What is the algorithm of PI (Protocol Informatics)

  • An early attempt in automatic NPRE, such as Protocol Informatics (PI) Project, applied a multiple sequence alignment (MSA) algorithm to extract the protocol structure and infer message fields from network traces.

  • The core of PI project is the sequence alignment. The sequence alignment algorithm at first was used for the DNA similarity detection. The author of PI project found the sequence alignment algorithm from bioinformatics is applicable to the field extraction of protocol sequences as well.

  • The paper entitled Network Protocol Analysis using Bioinformatics Algorithms has been presented by its author Marshall A. Beddoe. The principle of algorithm can be outlined as the follow.

What is code of PI

  • PI code was writted by Python 2.x. In the old version of PI-0.01.tgz, PI.tgz imported the Numerical function which was outdated. So, another author @phreakocious has produced the PI-0.02beta.tgz version which has conquered the Numertical warnings by using the new function of NumPy. It is really excellent work that Marshall A. Beddoe and @phreakocious do.
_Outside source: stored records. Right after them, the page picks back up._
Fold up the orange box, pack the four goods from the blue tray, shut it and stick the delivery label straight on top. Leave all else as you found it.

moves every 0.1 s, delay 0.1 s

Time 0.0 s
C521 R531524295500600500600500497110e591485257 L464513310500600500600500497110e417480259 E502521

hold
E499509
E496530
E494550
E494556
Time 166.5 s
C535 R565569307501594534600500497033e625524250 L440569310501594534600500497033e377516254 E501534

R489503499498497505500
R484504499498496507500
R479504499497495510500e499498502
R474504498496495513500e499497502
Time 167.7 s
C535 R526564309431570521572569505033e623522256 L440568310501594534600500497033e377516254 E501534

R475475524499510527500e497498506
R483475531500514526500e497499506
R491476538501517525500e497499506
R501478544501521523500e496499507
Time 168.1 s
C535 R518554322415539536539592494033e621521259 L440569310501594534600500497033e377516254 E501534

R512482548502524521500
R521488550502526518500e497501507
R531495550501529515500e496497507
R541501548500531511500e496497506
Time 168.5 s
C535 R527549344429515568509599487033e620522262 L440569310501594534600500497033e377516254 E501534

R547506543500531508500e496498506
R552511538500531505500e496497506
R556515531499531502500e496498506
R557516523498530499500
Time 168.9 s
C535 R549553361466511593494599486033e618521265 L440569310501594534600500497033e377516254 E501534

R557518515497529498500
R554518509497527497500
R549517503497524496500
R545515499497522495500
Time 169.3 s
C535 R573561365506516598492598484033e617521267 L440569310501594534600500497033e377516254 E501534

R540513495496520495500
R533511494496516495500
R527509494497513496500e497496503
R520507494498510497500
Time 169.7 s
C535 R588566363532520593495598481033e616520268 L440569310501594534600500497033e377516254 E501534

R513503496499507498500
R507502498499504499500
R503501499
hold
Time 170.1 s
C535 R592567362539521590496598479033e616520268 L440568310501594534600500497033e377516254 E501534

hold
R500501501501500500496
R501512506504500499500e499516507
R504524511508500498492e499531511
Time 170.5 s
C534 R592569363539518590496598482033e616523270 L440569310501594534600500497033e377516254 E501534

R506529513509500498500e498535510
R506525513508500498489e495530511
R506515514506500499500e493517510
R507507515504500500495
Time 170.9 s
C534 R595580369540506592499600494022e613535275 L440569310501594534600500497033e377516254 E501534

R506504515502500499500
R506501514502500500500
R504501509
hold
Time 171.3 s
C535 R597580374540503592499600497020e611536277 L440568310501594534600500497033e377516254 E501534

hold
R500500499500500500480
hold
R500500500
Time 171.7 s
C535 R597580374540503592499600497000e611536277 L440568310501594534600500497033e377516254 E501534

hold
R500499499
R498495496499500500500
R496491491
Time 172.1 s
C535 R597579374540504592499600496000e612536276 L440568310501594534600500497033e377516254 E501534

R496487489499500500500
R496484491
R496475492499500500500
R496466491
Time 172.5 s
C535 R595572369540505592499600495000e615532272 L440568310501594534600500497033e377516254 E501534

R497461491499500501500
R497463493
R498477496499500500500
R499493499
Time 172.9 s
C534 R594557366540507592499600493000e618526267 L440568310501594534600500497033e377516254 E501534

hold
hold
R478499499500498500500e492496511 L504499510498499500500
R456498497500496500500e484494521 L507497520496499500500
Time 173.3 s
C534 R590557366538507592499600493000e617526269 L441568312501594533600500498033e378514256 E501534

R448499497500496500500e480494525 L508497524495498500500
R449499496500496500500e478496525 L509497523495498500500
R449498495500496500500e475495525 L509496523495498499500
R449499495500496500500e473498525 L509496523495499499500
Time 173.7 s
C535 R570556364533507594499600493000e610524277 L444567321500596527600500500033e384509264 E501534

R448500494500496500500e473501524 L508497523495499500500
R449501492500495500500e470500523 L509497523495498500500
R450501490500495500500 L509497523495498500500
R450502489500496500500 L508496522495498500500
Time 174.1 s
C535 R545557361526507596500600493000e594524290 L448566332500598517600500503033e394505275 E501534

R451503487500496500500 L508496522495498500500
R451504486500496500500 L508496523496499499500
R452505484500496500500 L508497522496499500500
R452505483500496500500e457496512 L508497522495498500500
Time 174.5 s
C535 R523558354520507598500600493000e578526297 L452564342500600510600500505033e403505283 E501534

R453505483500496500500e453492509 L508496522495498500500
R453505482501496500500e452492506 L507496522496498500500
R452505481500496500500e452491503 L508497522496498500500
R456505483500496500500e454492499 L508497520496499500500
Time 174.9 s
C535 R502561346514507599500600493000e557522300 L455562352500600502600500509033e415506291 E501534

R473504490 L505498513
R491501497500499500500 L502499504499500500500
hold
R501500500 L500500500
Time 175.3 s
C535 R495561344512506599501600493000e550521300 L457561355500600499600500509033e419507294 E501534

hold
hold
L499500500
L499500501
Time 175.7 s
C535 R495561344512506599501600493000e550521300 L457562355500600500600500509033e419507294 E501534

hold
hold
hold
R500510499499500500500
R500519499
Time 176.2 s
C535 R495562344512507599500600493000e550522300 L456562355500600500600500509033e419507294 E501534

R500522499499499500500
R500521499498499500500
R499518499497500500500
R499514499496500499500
  • In the python environment, PI code complements the job of comparing two sequences of frames or packets to give two new sequences with the symbol of gap as the follow. The example as follows can illustrate that the sequence alignment algorithm can analyse the common and diversity fields of packets or frames when comparing two different protocol sequences by the sequence alignment.

Input Two Network Packets
http://github.com/TomSmith/Hello-World
https://github.com/STAN/HelloWorld
Output
http_://github.com/_TomSmith/Hello-World
https://github.com/STAN_____/Hello_World

The development of PI project Programming Code

  • In 2004, the old version of PI-0.01.tgz was uploaded to this website http://www.4tphi.net/~awalters/PI/PI.html by the author of PI project. He has a lecture on the Toorcon 2004 conference, which has a video recording on the Youtube.

  • Now his old version code of 4tphi.net domain has disappeared. Instead, a new domain name http://phreakocious.net/PI/ has been changed during March, 2017. The PI-0.02beat version code has been uploaded to this new website. The author phreakocious contributes the important work as well.

The characteristics of PI project Code

  • For the 0.01 version, the old code has several errors. The data structures adopted the Numerical library, which has been disappeared in the new library of Numpy.

  • For the 0.02 version, this code has several updates. According to the author, there are some enhancements to the original tool:

  • Replaced the deprecated Numeric Python library with numpy.

  • Detection of terminal width to maximize screen real estate using python-consolesize.

  • Updated command line arguments for xargs in Makefile.